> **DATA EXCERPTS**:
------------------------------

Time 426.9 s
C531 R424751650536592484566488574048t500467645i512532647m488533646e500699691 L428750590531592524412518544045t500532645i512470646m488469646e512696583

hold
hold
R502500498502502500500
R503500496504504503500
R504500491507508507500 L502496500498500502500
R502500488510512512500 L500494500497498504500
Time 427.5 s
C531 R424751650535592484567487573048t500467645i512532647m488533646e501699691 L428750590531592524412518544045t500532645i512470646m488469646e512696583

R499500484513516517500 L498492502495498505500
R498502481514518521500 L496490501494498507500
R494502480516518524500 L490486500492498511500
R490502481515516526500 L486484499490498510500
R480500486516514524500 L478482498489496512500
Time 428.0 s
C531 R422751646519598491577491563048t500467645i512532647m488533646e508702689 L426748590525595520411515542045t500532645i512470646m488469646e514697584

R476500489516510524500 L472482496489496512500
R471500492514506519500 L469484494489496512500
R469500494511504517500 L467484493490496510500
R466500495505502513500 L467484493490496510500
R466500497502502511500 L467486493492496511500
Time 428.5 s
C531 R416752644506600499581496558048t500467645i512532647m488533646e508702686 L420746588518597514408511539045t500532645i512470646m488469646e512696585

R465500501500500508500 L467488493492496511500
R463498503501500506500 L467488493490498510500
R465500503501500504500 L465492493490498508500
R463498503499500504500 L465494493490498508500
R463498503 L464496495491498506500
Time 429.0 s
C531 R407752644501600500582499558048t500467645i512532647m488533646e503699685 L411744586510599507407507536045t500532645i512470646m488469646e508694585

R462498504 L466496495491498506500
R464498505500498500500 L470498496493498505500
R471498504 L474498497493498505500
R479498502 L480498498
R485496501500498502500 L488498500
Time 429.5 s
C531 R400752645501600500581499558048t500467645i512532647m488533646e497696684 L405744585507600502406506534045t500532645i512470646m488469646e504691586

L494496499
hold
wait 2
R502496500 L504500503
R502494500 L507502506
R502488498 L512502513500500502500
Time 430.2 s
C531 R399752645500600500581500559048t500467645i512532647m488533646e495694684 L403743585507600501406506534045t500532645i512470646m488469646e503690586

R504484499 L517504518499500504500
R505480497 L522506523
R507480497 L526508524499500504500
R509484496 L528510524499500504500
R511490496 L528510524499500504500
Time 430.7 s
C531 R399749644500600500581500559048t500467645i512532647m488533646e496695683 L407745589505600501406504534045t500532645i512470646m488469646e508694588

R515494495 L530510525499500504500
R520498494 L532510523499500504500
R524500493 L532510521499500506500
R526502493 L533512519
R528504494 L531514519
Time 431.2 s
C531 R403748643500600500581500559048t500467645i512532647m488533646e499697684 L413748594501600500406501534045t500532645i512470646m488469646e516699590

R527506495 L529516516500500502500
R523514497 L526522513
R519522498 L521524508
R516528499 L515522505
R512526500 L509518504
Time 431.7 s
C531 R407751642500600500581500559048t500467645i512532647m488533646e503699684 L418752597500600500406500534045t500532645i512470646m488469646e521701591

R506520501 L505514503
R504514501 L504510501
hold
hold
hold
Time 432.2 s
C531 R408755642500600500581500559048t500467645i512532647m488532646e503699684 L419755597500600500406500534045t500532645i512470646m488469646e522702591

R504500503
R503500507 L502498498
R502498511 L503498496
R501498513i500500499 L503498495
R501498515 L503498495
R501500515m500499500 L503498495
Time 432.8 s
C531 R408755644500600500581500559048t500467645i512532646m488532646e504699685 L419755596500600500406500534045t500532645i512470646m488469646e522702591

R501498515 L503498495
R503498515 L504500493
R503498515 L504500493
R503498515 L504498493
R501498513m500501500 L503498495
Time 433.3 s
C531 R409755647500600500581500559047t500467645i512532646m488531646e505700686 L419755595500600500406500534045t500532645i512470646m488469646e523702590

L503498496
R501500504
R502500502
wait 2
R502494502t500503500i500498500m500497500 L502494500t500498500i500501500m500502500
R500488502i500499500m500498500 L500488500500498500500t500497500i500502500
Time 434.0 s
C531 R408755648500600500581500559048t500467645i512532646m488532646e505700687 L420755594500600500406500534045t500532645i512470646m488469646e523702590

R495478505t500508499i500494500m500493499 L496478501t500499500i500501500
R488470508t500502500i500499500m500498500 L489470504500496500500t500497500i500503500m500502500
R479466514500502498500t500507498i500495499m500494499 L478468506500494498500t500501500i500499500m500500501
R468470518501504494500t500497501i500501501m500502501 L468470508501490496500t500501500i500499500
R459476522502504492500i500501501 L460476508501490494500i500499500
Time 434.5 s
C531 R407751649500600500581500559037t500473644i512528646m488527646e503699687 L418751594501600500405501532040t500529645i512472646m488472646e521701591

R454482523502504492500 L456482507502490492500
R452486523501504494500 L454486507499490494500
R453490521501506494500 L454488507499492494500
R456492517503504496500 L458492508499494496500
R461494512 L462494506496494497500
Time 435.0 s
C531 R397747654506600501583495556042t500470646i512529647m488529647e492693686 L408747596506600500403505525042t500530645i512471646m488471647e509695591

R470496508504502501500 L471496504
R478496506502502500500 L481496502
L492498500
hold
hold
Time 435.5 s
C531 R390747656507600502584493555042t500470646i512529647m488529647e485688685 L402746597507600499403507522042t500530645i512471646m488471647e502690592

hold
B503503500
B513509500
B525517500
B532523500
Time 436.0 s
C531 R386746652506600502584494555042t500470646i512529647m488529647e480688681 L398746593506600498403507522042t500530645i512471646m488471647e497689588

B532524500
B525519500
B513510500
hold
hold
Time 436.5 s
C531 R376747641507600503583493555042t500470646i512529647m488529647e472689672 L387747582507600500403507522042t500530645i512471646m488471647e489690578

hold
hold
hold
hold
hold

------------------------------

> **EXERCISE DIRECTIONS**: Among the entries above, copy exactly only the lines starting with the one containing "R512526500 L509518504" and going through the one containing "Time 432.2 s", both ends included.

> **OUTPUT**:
R512526500 L509518504
Time 431.7 s
C531 R407751642500600500581500559048t500467645i512532647m488533646e503699684 L418752597500600500406500534045t500532645i512470646m488469646e521701591

R506520501 L505514503
R504514501 L504510501
hold
hold
hold
Time 432.2 s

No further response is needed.